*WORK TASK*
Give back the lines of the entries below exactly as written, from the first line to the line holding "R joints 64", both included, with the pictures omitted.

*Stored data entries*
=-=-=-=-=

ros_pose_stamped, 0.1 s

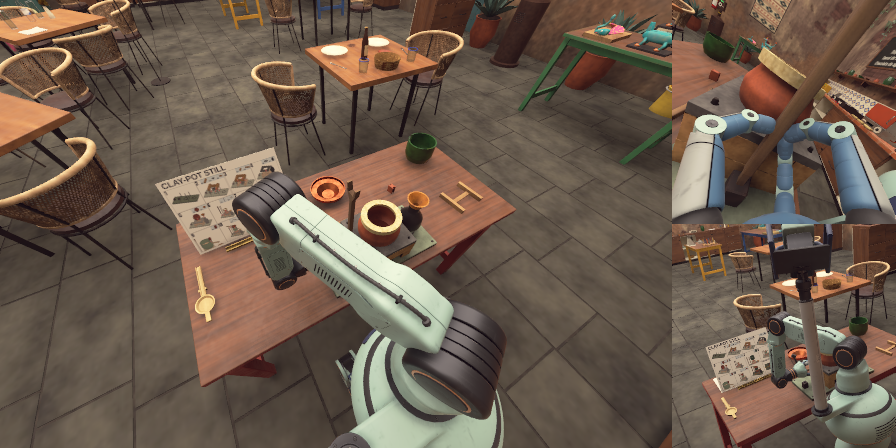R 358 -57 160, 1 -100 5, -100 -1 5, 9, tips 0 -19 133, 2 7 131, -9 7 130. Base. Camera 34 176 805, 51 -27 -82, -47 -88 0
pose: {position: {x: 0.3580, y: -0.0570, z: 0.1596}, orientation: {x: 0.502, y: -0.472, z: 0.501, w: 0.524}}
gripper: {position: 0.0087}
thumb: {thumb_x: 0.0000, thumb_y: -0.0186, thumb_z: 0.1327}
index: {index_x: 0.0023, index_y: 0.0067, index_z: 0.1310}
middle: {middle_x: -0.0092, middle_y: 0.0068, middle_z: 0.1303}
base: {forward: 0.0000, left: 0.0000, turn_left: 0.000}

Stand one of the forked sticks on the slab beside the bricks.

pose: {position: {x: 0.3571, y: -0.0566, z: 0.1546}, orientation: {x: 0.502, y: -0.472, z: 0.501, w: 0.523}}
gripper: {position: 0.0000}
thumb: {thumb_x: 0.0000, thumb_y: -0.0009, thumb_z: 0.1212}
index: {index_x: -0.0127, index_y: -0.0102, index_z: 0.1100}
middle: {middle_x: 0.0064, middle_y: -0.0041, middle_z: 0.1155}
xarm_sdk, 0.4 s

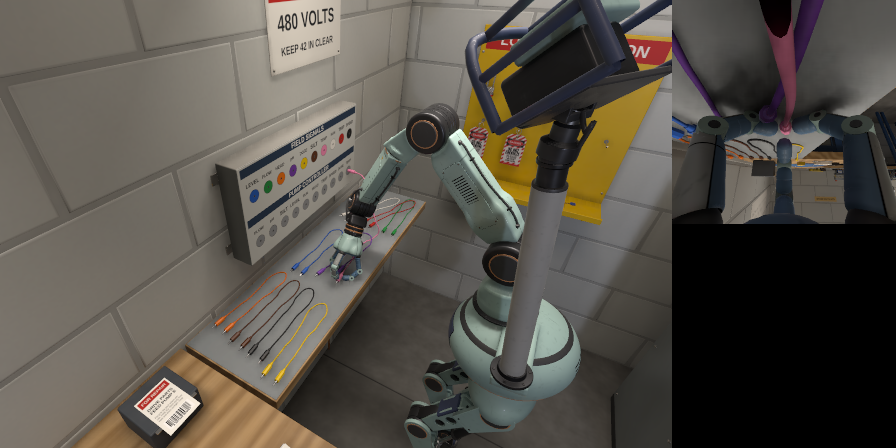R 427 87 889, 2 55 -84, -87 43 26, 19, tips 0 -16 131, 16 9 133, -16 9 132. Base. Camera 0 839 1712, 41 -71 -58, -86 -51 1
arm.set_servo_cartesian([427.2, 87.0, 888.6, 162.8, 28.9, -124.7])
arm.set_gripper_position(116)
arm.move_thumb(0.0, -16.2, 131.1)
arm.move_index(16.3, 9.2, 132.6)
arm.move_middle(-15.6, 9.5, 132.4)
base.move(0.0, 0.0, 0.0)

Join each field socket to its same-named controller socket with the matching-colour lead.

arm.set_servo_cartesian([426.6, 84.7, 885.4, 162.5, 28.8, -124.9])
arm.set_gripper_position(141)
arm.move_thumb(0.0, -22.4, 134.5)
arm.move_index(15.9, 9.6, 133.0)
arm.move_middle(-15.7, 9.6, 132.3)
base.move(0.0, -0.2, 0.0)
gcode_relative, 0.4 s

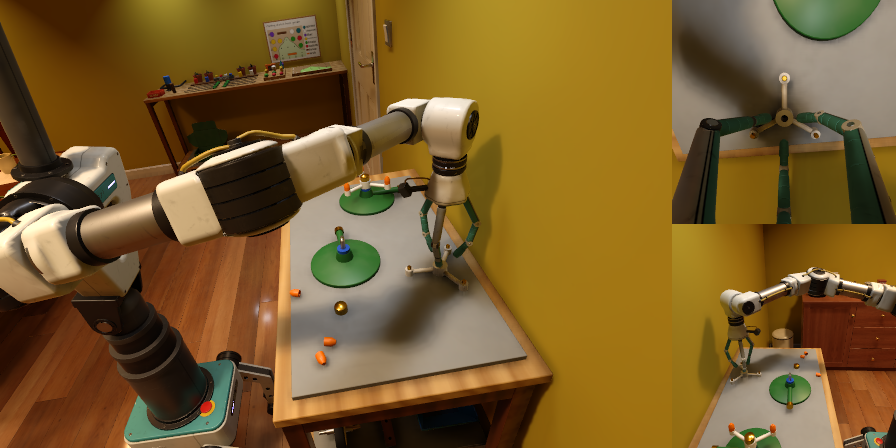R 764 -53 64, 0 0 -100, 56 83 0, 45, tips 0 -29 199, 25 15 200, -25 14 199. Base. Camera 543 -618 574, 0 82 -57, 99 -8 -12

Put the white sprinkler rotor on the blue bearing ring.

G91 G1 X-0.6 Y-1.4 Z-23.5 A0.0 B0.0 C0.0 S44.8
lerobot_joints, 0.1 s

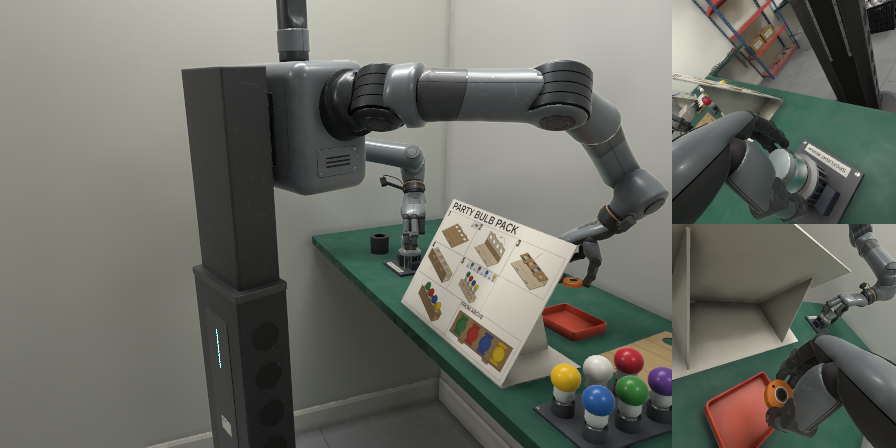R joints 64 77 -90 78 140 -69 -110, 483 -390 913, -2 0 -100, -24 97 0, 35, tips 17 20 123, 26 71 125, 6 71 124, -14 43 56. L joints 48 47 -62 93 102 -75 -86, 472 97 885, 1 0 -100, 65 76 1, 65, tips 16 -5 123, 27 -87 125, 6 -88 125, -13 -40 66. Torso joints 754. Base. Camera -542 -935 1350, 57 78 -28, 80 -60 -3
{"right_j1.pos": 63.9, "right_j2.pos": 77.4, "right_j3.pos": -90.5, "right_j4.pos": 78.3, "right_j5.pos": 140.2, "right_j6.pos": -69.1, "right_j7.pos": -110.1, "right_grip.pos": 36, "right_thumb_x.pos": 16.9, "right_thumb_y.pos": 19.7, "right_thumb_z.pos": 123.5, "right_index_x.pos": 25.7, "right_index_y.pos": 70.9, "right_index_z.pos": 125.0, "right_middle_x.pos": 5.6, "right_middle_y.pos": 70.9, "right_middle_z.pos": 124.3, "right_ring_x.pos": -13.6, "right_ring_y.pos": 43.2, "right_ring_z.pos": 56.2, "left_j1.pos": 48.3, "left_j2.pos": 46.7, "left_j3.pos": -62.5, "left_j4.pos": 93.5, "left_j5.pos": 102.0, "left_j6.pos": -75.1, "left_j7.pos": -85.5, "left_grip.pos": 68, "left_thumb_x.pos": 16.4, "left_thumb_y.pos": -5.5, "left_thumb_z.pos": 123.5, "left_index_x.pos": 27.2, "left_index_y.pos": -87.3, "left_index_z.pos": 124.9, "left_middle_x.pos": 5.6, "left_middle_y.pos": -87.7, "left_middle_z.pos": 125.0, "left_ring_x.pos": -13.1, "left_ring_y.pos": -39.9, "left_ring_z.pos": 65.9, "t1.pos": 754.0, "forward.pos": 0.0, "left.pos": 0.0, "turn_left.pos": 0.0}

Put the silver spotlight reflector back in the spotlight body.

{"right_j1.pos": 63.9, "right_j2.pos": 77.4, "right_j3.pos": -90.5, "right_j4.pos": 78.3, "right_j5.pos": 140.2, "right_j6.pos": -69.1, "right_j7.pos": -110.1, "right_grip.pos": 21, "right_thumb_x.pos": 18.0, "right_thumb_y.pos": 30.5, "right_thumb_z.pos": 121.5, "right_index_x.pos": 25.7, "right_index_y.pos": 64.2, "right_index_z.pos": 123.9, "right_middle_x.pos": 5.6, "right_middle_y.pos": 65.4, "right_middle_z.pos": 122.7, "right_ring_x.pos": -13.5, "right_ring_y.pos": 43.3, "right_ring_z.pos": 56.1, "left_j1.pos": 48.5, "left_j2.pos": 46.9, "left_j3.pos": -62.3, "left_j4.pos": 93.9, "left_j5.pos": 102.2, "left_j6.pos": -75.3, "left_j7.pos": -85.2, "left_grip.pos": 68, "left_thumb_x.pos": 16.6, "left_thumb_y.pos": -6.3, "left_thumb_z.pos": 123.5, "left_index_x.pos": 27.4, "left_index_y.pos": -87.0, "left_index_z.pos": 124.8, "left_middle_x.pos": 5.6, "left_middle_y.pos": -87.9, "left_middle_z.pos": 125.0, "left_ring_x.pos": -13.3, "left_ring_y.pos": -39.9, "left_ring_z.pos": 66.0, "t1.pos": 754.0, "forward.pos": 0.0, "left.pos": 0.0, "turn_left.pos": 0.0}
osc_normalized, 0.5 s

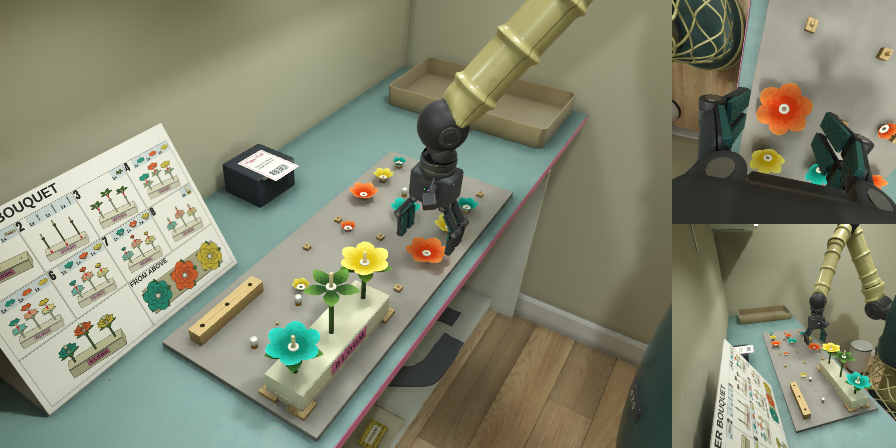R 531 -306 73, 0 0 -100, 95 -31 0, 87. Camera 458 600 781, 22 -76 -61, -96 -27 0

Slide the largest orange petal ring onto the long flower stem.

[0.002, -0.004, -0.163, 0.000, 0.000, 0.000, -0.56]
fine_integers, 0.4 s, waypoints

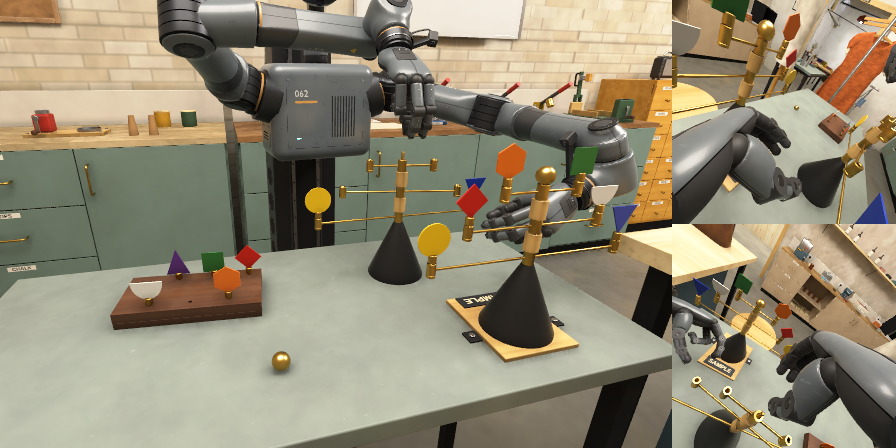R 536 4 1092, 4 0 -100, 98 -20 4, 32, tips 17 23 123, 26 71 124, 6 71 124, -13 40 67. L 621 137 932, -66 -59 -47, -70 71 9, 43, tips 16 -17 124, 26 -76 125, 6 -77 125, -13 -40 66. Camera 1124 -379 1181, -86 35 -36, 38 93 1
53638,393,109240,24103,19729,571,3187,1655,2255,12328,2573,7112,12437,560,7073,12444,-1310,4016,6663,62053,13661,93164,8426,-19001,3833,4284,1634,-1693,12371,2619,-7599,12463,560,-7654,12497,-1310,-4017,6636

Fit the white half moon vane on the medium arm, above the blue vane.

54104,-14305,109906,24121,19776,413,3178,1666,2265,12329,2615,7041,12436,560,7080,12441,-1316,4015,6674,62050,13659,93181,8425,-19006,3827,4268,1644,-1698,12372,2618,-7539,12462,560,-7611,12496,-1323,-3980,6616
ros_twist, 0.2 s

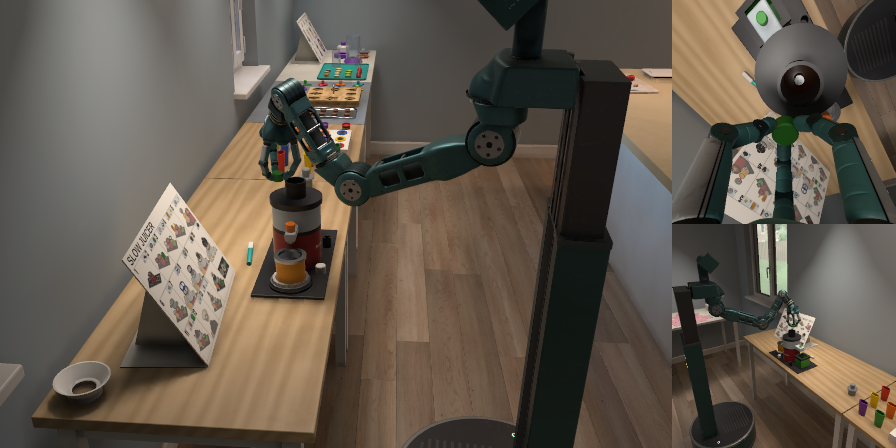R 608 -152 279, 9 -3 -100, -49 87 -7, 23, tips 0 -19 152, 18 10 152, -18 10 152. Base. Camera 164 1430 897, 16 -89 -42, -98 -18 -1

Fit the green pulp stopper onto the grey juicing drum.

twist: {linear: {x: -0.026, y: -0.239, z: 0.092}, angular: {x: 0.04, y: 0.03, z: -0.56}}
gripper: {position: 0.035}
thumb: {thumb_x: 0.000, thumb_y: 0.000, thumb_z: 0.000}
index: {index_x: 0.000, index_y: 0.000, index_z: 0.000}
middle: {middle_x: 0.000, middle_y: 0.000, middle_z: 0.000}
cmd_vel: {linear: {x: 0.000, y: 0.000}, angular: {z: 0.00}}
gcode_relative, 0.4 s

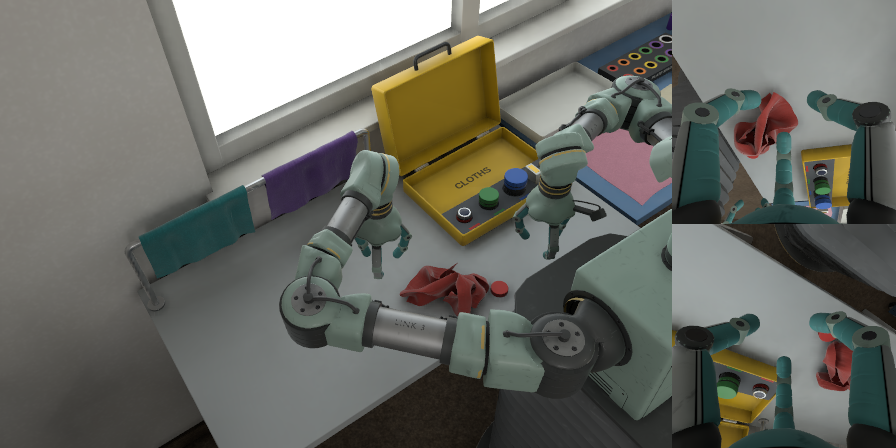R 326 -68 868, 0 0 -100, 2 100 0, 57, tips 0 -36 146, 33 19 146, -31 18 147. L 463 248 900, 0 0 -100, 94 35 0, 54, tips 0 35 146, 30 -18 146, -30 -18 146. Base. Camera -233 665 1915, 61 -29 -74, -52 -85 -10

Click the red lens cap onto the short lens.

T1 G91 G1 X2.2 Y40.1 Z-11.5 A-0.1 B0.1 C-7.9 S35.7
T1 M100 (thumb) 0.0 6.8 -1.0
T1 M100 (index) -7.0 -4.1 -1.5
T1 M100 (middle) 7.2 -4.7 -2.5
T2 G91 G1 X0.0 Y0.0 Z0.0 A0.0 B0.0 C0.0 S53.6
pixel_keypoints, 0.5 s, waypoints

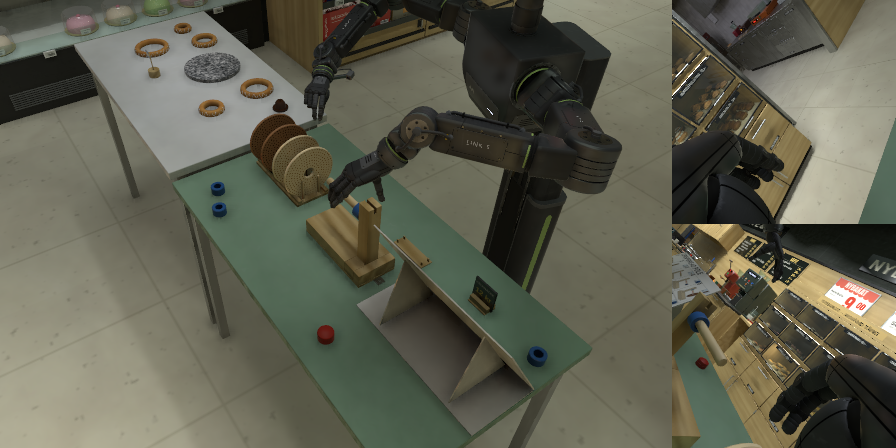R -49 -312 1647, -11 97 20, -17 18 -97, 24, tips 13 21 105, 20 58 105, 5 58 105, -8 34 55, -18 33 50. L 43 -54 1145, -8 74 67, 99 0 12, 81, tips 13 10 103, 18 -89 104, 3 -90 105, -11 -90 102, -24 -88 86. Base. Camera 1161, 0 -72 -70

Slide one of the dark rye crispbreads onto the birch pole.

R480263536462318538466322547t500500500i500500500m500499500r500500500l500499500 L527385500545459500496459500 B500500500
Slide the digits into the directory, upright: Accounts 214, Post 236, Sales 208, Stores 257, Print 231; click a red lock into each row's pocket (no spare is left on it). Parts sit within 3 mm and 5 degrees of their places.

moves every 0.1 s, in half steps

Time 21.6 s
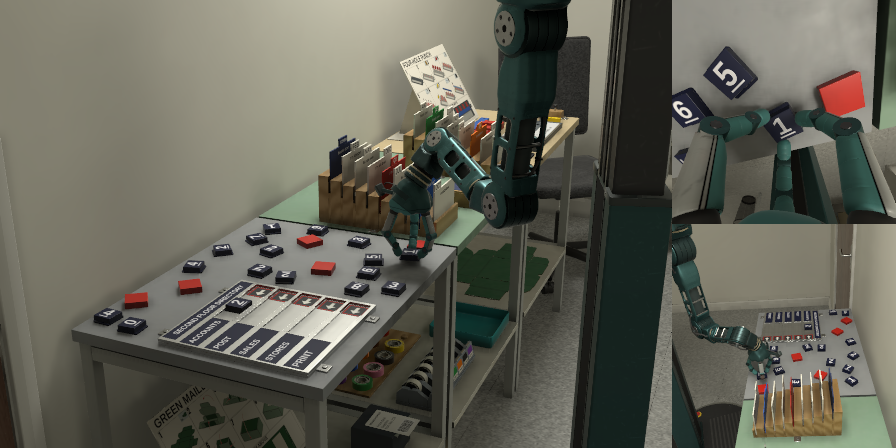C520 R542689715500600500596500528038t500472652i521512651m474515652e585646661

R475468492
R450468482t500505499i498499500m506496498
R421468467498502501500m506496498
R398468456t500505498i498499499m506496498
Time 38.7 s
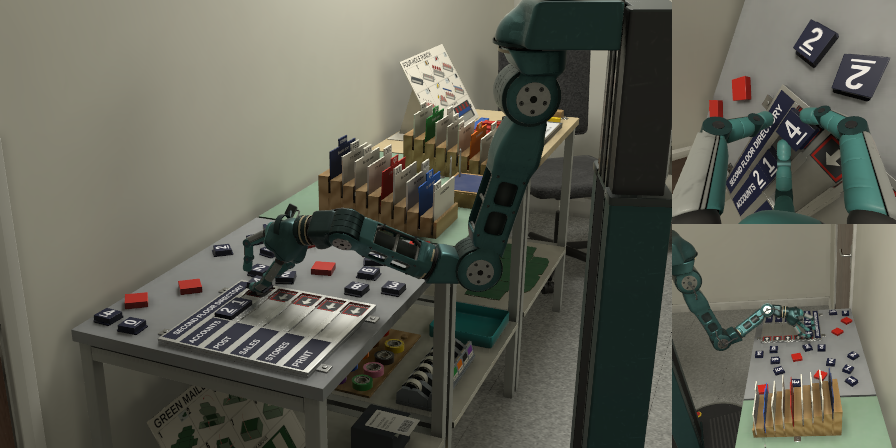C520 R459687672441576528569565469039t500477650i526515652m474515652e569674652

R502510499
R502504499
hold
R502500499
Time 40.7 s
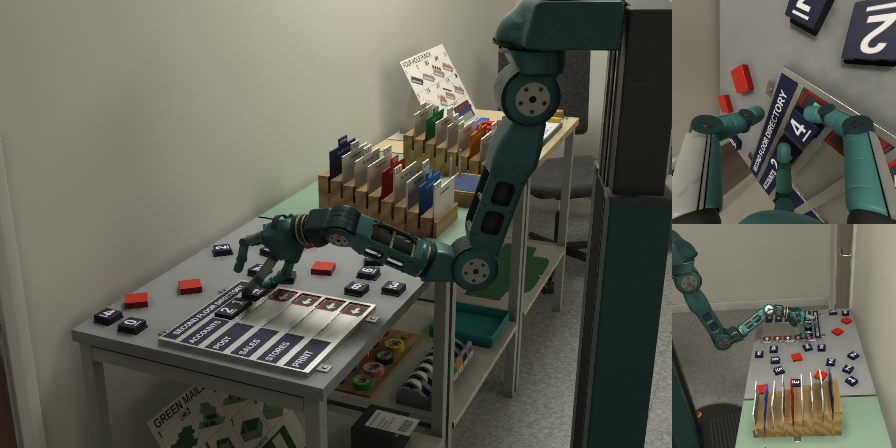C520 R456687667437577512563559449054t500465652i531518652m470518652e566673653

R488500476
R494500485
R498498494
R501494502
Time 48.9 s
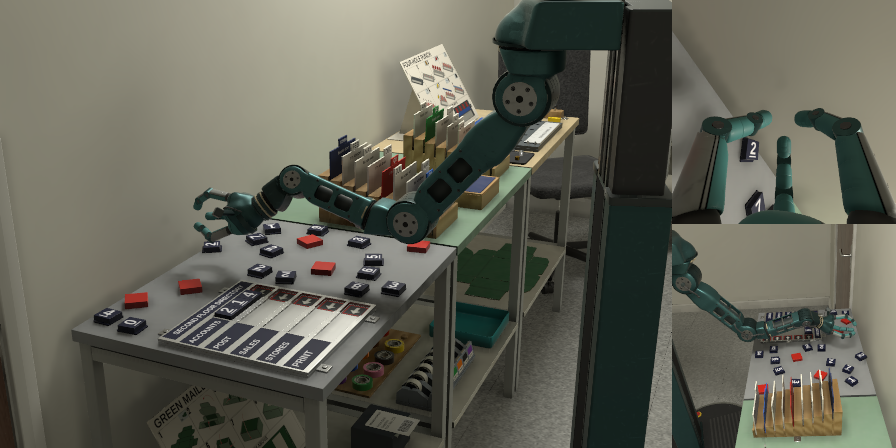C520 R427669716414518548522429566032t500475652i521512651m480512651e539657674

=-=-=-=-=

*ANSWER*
ros_pose_stamped, 0.1 s

R 358 -57 160, 1 -100 5, -100 -1 5, 9, tips 0 -19 133, 2 7 131, -9 7 130. Base. Camera 34 176 805, 51 -27 -82, -47 -88 0
pose: {position: {x: 0.3580, y: -0.0570, z: 0.1596}, orientation: {x: 0.502, y: -0.472, z: 0.501, w: 0.524}}
gripper: {position: 0.0087}
thumb: {thumb_x: 0.0000, thumb_y: -0.0186, thumb_z: 0.1327}
index: {index_x: 0.0023, index_y: 0.0067, index_z: 0.1310}
middle: {middle_x: -0.0092, middle_y: 0.0068, middle_z: 0.1303}
base: {forward: 0.0000, left: 0.0000, turn_left: 0.000}

Stand one of the forked sticks on the slab beside the bricks.

pose: {position: {x: 0.3571, y: -0.0566, z: 0.1546}, orientation: {x: 0.502, y: -0.472, z: 0.501, w: 0.523}}
gripper: {position: 0.0000}
thumb: {thumb_x: 0.0000, thumb_y: -0.0009, thumb_z: 0.1212}
index: {index_x: -0.0127, index_y: -0.0102, index_z: 0.1100}
middle: {middle_x: 0.0064, middle_y: -0.0041, middle_z: 0.1155}
xarm_sdk, 0.4 s

R 427 87 889, 2 55 -84, -87 43 26, 19, tips 0 -16 131, 16 9 133, -16 9 132. Base. Camera 0 839 1712, 41 -71 -58, -86 -51 1
arm.set_servo_cartesian([427.2, 87.0, 888.6, 162.8, 28.9, -124.7])
arm.set_gripper_position(116)
arm.move_thumb(0.0, -16.2, 131.1)
arm.move_index(16.3, 9.2, 132.6)
arm.move_middle(-15.6, 9.5, 132.4)
base.move(0.0, 0.0, 0.0)

Join each field socket to its same-named controller socket with the matching-colour lead.

arm.set_servo_cartesian([426.6, 84.7, 885.4, 162.5, 28.8, -124.9])
arm.set_gripper_position(141)
arm.move_thumb(0.0, -22.4, 134.5)
arm.move_index(15.9, 9.6, 133.0)
arm.move_middle(-15.7, 9.6, 132.3)
base.move(0.0, -0.2, 0.0)
gcode_relative, 0.4 s

R 764 -53 64, 0 0 -100, 56 83 0, 45, tips 0 -29 199, 25 15 200, -25 14 199. Base. Camera 543 -618 574, 0 82 -57, 99 -8 -12

Put the white sprinkler rotor on the blue bearing ring.

G91 G1 X-0.6 Y-1.4 Z-23.5 A0.0 B0.0 C0.0 S44.8
lerobot_joints, 0.1 s

R joints 64 77 -90 78 140 -69 -110, 483 -390 913, -2 0 -100, -24 97 0, 35, tips 17 20 123, 26 71 125, 6 71 124, -14 43 56. L joints 48 47 -62 93 102 -75 -86, 472 97 885, 1 0 -100, 65 76 1, 65, tips 16 -5 123, 27 -87 125, 6 -88 125, -13 -40 66. Torso joints 754. Base. Camera -542 -935 1350, 57 78 -28, 80 -60 -3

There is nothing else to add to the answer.